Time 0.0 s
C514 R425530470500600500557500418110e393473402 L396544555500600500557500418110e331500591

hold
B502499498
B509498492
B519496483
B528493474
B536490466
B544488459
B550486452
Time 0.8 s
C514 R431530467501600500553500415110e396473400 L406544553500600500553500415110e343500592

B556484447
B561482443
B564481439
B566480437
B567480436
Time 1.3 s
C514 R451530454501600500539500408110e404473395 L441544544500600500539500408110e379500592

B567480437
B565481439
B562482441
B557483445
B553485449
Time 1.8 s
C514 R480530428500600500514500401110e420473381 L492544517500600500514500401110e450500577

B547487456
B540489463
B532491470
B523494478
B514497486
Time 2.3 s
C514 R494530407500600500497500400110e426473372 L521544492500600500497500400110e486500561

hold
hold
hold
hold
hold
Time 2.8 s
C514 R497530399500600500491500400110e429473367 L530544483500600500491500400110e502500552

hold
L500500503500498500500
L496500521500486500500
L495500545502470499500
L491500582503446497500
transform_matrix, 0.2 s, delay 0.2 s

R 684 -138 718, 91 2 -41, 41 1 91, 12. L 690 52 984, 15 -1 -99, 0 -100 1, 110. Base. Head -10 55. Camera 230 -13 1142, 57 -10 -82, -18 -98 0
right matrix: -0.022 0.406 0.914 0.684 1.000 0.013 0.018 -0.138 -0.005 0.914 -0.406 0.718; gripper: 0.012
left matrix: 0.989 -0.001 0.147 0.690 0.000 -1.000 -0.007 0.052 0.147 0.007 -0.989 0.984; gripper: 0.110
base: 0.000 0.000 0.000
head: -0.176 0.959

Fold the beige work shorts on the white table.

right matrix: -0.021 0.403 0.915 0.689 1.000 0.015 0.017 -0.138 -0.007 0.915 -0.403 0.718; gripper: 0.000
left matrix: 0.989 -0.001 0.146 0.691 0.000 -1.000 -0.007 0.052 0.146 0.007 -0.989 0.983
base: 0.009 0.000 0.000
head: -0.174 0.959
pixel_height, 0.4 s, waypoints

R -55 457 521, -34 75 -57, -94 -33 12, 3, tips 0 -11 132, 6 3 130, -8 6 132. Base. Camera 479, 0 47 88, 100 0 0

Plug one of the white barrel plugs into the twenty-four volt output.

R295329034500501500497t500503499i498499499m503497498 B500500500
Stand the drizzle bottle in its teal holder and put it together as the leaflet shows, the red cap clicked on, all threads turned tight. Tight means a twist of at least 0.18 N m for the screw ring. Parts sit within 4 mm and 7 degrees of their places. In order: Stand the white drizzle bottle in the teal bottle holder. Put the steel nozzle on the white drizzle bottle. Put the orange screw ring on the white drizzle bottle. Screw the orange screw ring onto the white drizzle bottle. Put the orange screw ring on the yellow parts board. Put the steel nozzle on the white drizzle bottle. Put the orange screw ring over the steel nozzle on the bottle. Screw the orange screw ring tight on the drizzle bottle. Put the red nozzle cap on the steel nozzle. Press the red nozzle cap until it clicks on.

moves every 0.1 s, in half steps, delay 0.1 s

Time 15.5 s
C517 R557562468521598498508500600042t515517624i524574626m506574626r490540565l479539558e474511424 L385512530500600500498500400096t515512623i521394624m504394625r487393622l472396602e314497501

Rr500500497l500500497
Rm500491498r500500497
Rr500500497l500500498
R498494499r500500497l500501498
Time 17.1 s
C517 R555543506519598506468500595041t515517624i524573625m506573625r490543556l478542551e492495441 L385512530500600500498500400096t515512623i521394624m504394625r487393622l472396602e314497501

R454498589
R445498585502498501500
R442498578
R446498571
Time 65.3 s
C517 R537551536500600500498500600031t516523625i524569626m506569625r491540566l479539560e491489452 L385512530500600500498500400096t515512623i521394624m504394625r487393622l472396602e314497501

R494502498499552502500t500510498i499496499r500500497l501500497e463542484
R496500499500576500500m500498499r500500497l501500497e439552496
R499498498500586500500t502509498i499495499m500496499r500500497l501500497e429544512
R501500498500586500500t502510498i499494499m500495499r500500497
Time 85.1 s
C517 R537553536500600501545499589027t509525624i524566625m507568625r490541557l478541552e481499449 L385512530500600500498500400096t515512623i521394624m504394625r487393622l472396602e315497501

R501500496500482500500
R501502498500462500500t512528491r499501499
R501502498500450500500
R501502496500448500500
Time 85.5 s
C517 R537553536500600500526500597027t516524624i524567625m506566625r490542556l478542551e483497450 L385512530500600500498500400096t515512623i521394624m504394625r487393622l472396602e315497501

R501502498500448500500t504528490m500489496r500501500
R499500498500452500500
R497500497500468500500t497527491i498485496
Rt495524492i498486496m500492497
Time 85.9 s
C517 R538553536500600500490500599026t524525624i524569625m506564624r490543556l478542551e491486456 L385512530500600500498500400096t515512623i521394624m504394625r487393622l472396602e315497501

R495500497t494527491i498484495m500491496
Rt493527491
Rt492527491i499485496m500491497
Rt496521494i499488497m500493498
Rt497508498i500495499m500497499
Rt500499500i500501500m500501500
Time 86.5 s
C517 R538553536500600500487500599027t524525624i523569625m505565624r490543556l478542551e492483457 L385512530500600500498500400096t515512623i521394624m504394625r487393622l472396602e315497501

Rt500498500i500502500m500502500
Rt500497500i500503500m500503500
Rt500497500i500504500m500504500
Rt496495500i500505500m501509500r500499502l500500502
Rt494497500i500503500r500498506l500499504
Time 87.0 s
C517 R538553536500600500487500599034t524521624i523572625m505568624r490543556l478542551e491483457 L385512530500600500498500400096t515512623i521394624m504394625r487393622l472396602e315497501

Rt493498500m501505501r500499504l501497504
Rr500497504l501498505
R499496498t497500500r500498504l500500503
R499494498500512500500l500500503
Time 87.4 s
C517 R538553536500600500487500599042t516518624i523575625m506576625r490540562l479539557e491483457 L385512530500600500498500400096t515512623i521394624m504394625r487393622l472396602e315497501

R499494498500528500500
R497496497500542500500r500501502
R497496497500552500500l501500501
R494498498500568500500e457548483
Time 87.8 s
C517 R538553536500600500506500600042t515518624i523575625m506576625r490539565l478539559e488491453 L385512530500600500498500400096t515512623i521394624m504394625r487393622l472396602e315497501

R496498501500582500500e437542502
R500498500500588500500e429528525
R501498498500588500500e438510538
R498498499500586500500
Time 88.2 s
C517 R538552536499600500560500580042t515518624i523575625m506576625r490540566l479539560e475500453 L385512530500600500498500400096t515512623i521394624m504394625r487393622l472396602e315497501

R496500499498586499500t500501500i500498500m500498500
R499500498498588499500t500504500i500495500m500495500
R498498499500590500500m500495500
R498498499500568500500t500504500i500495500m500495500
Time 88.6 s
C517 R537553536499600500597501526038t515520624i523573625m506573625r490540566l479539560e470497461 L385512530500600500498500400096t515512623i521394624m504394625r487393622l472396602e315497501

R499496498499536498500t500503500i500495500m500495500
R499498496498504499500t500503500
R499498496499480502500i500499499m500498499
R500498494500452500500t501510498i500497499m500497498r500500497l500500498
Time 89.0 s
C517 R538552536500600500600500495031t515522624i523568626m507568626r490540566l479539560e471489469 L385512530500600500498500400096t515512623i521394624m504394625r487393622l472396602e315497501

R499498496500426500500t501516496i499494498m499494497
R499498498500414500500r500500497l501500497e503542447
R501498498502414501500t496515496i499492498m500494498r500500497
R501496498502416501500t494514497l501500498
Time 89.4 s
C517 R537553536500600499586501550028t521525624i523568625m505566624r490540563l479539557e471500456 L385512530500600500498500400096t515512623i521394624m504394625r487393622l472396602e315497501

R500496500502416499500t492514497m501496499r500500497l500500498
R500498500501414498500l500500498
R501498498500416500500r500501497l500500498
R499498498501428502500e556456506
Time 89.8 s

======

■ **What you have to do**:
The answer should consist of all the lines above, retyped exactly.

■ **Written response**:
Time 0.0 s
C514 R425530470500600500557500418110e393473402 L396544555500600500557500418110e331500591

hold
B502499498
B509498492
B519496483
B528493474
B536490466
B544488459
B550486452
Time 0.8 s
C514 R431530467501600500553500415110e396473400 L406544553500600500553500415110e343500592

B556484447
B561482443
B564481439
B566480437
B567480436
Time 1.3 s
C514 R451530454501600500539500408110e404473395 L441544544500600500539500408110e379500592

B567480437
B565481439
B562482441
B557483445
B553485449
Time 1.8 s
C514 R480530428500600500514500401110e420473381 L492544517500600500514500401110e450500577

B547487456
B540489463
B532491470
B523494478
B514497486
Time 2.3 s
C514 R494530407500600500497500400110e426473372 L521544492500600500497500400110e486500561

hold
hold
hold
hold
hold
Time 2.8 s
C514 R497530399500600500491500400110e429473367 L530544483500600500491500400110e502500552

hold
L500500503500498500500
L496500521500486500500
L495500545502470499500
L491500582503446497500
transform_matrix, 0.2 s, delay 0.2 s

R 684 -138 718, 91 2 -41, 41 1 91, 12. L 690 52 984, 15 -1 -99, 0 -100 1, 110. Base. Head -10 55. Camera 230 -13 1142, 57 -10 -82, -18 -98 0
right matrix: -0.022 0.406 0.914 0.684 1.000 0.013 0.018 -0.138 -0.005 0.914 -0.406 0.718; gripper: 0.012
left matrix: 0.989 -0.001 0.147 0.690 0.000 -1.000 -0.007 0.052 0.147 0.007 -0.989 0.984; gripper: 0.110
base: 0.000 0.000 0.000
head: -0.176 0.959

Fold the beige work shorts on the white table.

right matrix: -0.021 0.403 0.915 0.689 1.000 0.015 0.017 -0.138 -0.007 0.915 -0.403 0.718; gripper: 0.000
left matrix: 0.989 -0.001 0.146 0.691 0.000 -1.000 -0.007 0.052 0.146 0.007 -0.989 0.983
base: 0.009 0.000 0.000
head: -0.174 0.959
pixel_height, 0.4 s, waypoints

R -55 457 521, -34 75 -57, -94 -33 12, 3, tips 0 -11 132, 6 3 130, -8 6 132. Base. Camera 479, 0 47 88, 100 0 0

Plug one of the white barrel plugs into the twenty-four volt output.

R295329034500501500497t500503499i498499499m503497498 B500500500
Stand the drizzle bottle in its teal holder and put it together as the leaflet shows, the red cap clicked on, all threads turned tight. Tight means a twist of at least 0.18 N m for the screw ring. Parts sit within 4 mm and 7 degrees of their places. In order: Stand the white drizzle bottle in the teal bottle holder. Put the steel nozzle on the white drizzle bottle. Put the orange screw ring on the white drizzle bottle. Screw the orange screw ring onto the white drizzle bottle. Put the orange screw ring on the yellow parts board. Put the steel nozzle on the white drizzle bottle. Put the orange screw ring over the steel nozzle on the bottle. Screw the orange screw ring tight on the drizzle bottle. Put the red nozzle cap on the steel nozzle. Press the red nozzle cap until it clicks on.

moves every 0.1 s, in half steps, delay 0.1 s

Time 15.5 s
C517 R557562468521598498508500600042t515517624i524574626m506574626r490540565l479539558e474511424 L385512530500600500498500400096t515512623i521394624m504394625r487393622l472396602e314497501

Rr500500497l500500497
Rm500491498r500500497
Rr500500497l500500498
R498494499r500500497l500501498
Time 17.1 s
C517 R555543506519598506468500595041t515517624i524573625m506573625r490543556l478542551e492495441 L385512530500600500498500400096t515512623i521394624m504394625r487393622l472396602e314497501

R454498589
R445498585502498501500
R442498578
R446498571
Time 65.3 s
C517 R537551536500600500498500600031t516523625i524569626m506569625r491540566l479539560e491489452 L385512530500600500498500400096t515512623i521394624m504394625r487393622l472396602e314497501

R494502498499552502500t500510498i499496499r500500497l501500497e463542484
R496500499500576500500m500498499r500500497l501500497e439552496
R499498498500586500500t502509498i499495499m500496499r500500497l501500497e429544512
R501500498500586500500t502510498i499494499m500495499r500500497
Time 85.1 s
C517 R537553536500600501545499589027t509525624i524566625m507568625r490541557l478541552e481499449 L385512530500600500498500400096t515512623i521394624m504394625r487393622l472396602e315497501

R501500496500482500500
R501502498500462500500t512528491r499501499
R501502498500450500500
R501502496500448500500
Time 85.5 s
C517 R537553536500600500526500597027t516524624i524567625m506566625r490542556l478542551e483497450 L385512530500600500498500400096t515512623i521394624m504394625r487393622l472396602e315497501

R501502498500448500500t504528490m500489496r500501500
R499500498500452500500
R497500497500468500500t497527491i498485496
Rt495524492i498486496m500492497
Time 85.9 s
C517 R538553536500600500490500599026t524525624i524569625m506564624r490543556l478542551e491486456 L385512530500600500498500400096t515512623i521394624m504394625r487393622l472396602e315497501

R495500497t494527491i498484495m500491496
Rt493527491
Rt492527491i499485496m500491497
Rt496521494i499488497m500493498
Rt497508498i500495499m500497499
Rt500499500i500501500m500501500
Time 86.5 s
C517 R538553536500600500487500599027t524525624i523569625m505565624r490543556l478542551e492483457 L385512530500600500498500400096t515512623i521394624m504394625r487393622l472396602e315497501

Rt500498500i500502500m500502500
Rt500497500i500503500m500503500
Rt500497500i500504500m500504500
Rt496495500i500505500m501509500r500499502l500500502
Rt494497500i500503500r500498506l500499504
Time 87.0 s
C517 R538553536500600500487500599034t524521624i523572625m505568624r490543556l478542551e491483457 L385512530500600500498500400096t515512623i521394624m504394625r487393622l472396602e315497501

Rt493498500m501505501r500499504l501497504
Rr500497504l501498505
R499496498t497500500r500498504l500500503
R499494498500512500500l500500503
Time 87.4 s
C517 R538553536500600500487500599042t516518624i523575625m506576625r490540562l479539557e491483457 L385512530500600500498500400096t515512623i521394624m504394625r487393622l472396602e315497501

R499494498500528500500
R497496497500542500500r500501502
R497496497500552500500l501500501
R494498498500568500500e457548483
Time 87.8 s
C517 R538553536500600500506500600042t515518624i523575625m506576625r490539565l478539559e488491453 L385512530500600500498500400096t515512623i521394624m504394625r487393622l472396602e315497501

R496498501500582500500e437542502
R500498500500588500500e429528525
R501498498500588500500e438510538
R498498499500586500500
Time 88.2 s
C517 R538552536499600500560500580042t515518624i523575625m506576625r490540566l479539560e475500453 L385512530500600500498500400096t515512623i521394624m504394625r487393622l472396602e315497501

R496500499498586499500t500501500i500498500m500498500
R499500498498588499500t500504500i500495500m500495500
R498498499500590500500m500495500
R498498499500568500500t500504500i500495500m500495500
Time 88.6 s
C517 R537553536499600500597501526038t515520624i523573625m506573625r490540566l479539560e470497461 L385512530500600500498500400096t515512623i521394624m504394625r487393622l472396602e315497501

R499496498499536498500t500503500i500495500m500495500
R499498496498504499500t500503500
R499498496499480502500i500499499m500498499
R500498494500452500500t501510498i500497499m500497498r500500497l500500498
Time 89.0 s
C517 R538552536500600500600500495031t515522624i523568626m507568626r490540566l479539560e471489469 L385512530500600500498500400096t515512623i521394624m504394625r487393622l472396602e315497501

R499498496500426500500t501516496i499494498m499494497
R499498498500414500500r500500497l501500497e503542447
R501498498502414501500t496515496i499492498m500494498r500500497
R501496498502416501500t494514497l501500498
Time 89.4 s
C517 R537553536500600499586501550028t521525624i523568625m505566624r490540563l479539557e471500456 L385512530500600500498500400096t515512623i521394624m504394625r487393622l472396602e315497501

R500496500502416499500t492514497m501496499r500500497l500500498
R500498500501414498500l500500498
R501498498500416500500r500501497l500500498
R499498498501428502500e556456506
Time 89.8 s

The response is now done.